An indirect object could be used with the preposition "to" or "for". It is essentially the same thing when you use "in" as the direct object, not as the indirect object, but you have more information - you don't just trust him but the qualities he has inside him. You could also entrust your dog to him. Then , "him" would be the same as an indirect object.


https://www.duolingo.com/profile/faust.twi

i don't think so. "he" isn't an object of action "fidi".


https://www.duolingo.com/profile/MailmanSpy

Actually, "fidi" does act upon "li" in this case


https://www.duolingo.com/profile/IamJustintime

For anyone else who are having trouble remembering these verbs...

Provi- attempt, test, try

Povi- be able to

Pravi- be right

[Pavi- show off (The only one we haven't been introduced yet)]


https://www.duolingo.com/profile/aquaticsklo

Memory tip: the english word "confide" is just kun+fidi


https://www.duolingo.com/profile/JohnnyMnemonic85

If this is supposed to translate as You can trust him, then why is the Esperanto saying you can trust TO him?


https://www.duolingo.com/profile/mbalicki

This example is to show you that in Esperanto the preposition al can be used to mark a recipient or a target of an action described by the verb.

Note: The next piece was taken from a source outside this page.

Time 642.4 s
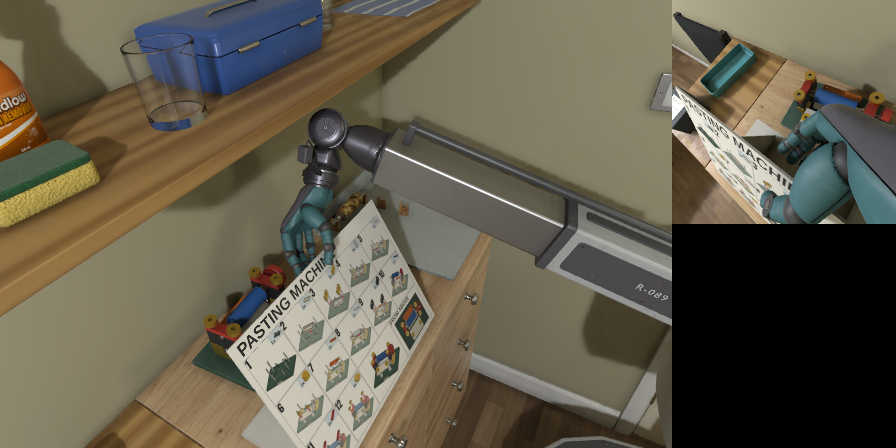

So you can say mi fidas al li, ŝi frapas al la pordo, vi respondas al mi, la knabo pagas al la vendisto, la instruisto instruas al la infanoj.


https://www.duolingo.com/profile/Meera_Stm

I take it as if it said "You can intrust (something) to him" That something would be the direct object that ends with an "n".


https://www.duolingo.com/profile/mbalicki

It works fine as a mnemonic, but please remember that “to entrust, to confide” in Esperanto is a morphologically unrelated verb konfidi (as in forveturante, la gepatroj konfidis la infanon al la vartistino or konfidi leteron al vojaĝanto).